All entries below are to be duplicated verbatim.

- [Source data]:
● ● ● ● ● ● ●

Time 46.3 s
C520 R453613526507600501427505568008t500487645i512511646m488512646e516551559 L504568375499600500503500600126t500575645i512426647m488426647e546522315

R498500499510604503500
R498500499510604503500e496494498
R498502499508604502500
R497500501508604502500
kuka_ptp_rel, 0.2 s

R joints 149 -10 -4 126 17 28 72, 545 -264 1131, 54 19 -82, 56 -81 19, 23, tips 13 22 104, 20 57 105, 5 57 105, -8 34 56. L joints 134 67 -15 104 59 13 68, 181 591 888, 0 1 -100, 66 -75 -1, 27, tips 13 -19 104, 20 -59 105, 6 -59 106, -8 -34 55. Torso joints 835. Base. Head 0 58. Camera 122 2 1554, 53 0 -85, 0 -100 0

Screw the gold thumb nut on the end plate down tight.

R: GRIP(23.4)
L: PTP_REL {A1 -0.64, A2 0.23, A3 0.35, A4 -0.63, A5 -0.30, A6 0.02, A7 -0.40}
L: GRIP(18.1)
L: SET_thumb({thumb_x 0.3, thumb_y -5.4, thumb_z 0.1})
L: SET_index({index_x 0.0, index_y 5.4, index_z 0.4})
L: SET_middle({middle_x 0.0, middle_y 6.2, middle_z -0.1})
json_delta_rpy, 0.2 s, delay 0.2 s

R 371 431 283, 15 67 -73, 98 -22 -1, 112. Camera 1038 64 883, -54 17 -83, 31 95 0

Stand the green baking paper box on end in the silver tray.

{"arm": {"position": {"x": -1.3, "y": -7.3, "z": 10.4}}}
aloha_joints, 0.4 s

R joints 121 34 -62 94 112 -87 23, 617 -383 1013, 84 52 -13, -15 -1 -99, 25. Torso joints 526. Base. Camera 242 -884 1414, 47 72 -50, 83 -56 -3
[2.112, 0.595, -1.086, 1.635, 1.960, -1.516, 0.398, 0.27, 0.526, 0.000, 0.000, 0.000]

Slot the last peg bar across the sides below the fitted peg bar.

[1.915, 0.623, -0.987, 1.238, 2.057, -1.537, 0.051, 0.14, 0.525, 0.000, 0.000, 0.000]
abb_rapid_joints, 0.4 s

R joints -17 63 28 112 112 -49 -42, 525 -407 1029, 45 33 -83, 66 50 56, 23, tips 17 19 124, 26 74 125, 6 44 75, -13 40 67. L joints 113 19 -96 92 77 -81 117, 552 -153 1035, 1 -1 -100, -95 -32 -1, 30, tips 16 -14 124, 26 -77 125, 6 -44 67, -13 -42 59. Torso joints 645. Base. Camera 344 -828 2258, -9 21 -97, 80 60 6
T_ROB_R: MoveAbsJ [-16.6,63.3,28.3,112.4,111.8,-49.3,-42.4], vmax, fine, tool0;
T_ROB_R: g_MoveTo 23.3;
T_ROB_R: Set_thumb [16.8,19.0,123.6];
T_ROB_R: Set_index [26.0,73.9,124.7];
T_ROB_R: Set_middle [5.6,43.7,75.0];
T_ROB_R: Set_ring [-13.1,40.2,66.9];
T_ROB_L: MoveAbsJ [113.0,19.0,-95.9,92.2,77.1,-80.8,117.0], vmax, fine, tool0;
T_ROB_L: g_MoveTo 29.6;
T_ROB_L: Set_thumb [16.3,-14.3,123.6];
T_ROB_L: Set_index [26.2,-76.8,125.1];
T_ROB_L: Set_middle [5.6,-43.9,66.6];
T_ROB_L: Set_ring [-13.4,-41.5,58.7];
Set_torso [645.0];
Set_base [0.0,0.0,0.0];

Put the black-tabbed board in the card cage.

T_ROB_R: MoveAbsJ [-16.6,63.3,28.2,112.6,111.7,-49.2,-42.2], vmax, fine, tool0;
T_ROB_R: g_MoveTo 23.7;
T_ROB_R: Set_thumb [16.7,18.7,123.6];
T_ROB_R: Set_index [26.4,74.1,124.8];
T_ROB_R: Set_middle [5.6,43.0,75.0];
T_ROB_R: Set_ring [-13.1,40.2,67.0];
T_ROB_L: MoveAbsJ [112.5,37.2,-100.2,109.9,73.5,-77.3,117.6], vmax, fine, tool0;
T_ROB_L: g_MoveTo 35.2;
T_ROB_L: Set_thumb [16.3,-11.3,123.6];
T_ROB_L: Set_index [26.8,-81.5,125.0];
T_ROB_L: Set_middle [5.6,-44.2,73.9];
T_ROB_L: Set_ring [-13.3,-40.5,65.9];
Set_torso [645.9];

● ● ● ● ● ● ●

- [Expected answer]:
Time 46.3 s
C520 R453613526507600501427505568008t500487645i512511646m488512646e516551559 L504568375499600500503500600126t500575645i512426647m488426647e546522315

R498500499510604503500
R498500499510604503500e496494498
R498502499508604502500
R497500501508604502500
kuka_ptp_rel, 0.2 s

R joints 149 -10 -4 126 17 28 72, 545 -264 1131, 54 19 -82, 56 -81 19, 23, tips 13 22 104, 20 57 105, 5 57 105, -8 34 56. L joints 134 67 -15 104 59 13 68, 181 591 888, 0 1 -100, 66 -75 -1, 27, tips 13 -19 104, 20 -59 105, 6 -59 106, -8 -34 55. Torso joints 835. Base. Head 0 58. Camera 122 2 1554, 53 0 -85, 0 -100 0

Screw the gold thumb nut on the end plate down tight.

R: GRIP(23.4)
L: PTP_REL {A1 -0.64, A2 0.23, A3 0.35, A4 -0.63, A5 -0.30, A6 0.02, A7 -0.40}
L: GRIP(18.1)
L: SET_thumb({thumb_x 0.3, thumb_y -5.4, thumb_z 0.1})
L: SET_index({index_x 0.0, index_y 5.4, index_z 0.4})
L: SET_middle({middle_x 0.0, middle_y 6.2, middle_z -0.1})
json_delta_rpy, 0.2 s, delay 0.2 s

R 371 431 283, 15 67 -73, 98 -22 -1, 112. Camera 1038 64 883, -54 17 -83, 31 95 0

Stand the green baking paper box on end in the silver tray.

{"arm": {"position": {"x": -1.3, "y": -7.3, "z": 10.4}}}
aloha_joints, 0.4 s

R joints 121 34 -62 94 112 -87 23, 617 -383 1013, 84 52 -13, -15 -1 -99, 25. Torso joints 526. Base. Camera 242 -884 1414, 47 72 -50, 83 -56 -3
[2.112, 0.595, -1.086, 1.635, 1.960, -1.516, 0.398, 0.27, 0.526, 0.000, 0.000, 0.000]

Slot the last peg bar across the sides below the fitted peg bar.

[1.915, 0.623, -0.987, 1.238, 2.057, -1.537, 0.051, 0.14, 0.525, 0.000, 0.000, 0.000]
abb_rapid_joints, 0.4 s

R joints -17 63 28 112 112 -49 -42, 525 -407 1029, 45 33 -83, 66 50 56, 23, tips 17 19 124, 26 74 125, 6 44 75, -13 40 67. L joints 113 19 -96 92 77 -81 117, 552 -153 1035, 1 -1 -100, -95 -32 -1, 30, tips 16 -14 124, 26 -77 125, 6 -44 67, -13 -42 59. Torso joints 645. Base. Camera 344 -828 2258, -9 21 -97, 80 60 6
T_ROB_R: MoveAbsJ [-16.6,63.3,28.3,112.4,111.8,-49.3,-42.4], vmax, fine, tool0;
T_ROB_R: g_MoveTo 23.3;
T_ROB_R: Set_thumb [16.8,19.0,123.6];
T_ROB_R: Set_index [26.0,73.9,124.7];
T_ROB_R: Set_middle [5.6,43.7,75.0];
T_ROB_R: Set_ring [-13.1,40.2,66.9];
T_ROB_L: MoveAbsJ [113.0,19.0,-95.9,92.2,77.1,-80.8,117.0], vmax, fine, tool0;
T_ROB_L: g_MoveTo 29.6;
T_ROB_L: Set_thumb [16.3,-14.3,123.6];
T_ROB_L: Set_index [26.2,-76.8,125.1];
T_ROB_L: Set_middle [5.6,-43.9,66.6];
T_ROB_L: Set_ring [-13.4,-41.5,58.7];
Set_torso [645.0];
Set_base [0.0,0.0,0.0];

Put the black-tabbed board in the card cage.

T_ROB_R: MoveAbsJ [-16.6,63.3,28.2,112.6,111.7,-49.2,-42.2], vmax, fine, tool0;
T_ROB_R: g_MoveTo 23.7;
T_ROB_R: Set_thumb [16.7,18.7,123.6];
T_ROB_R: Set_index [26.4,74.1,124.8];
T_ROB_R: Set_middle [5.6,43.0,75.0];
T_ROB_R: Set_ring [-13.1,40.2,67.0];
T_ROB_L: MoveAbsJ [112.5,37.2,-100.2,109.9,73.5,-77.3,117.6], vmax, fine, tool0;
T_ROB_L: g_MoveTo 35.2;
T_ROB_L: Set_thumb [16.3,-11.3,123.6];
T_ROB_L: Set_index [26.8,-81.5,125.0];
T_ROB_L: Set_middle [5.6,-44.2,73.9];
T_ROB_L: Set_ring [-13.3,-40.5,65.9];
Set_torso [645.9];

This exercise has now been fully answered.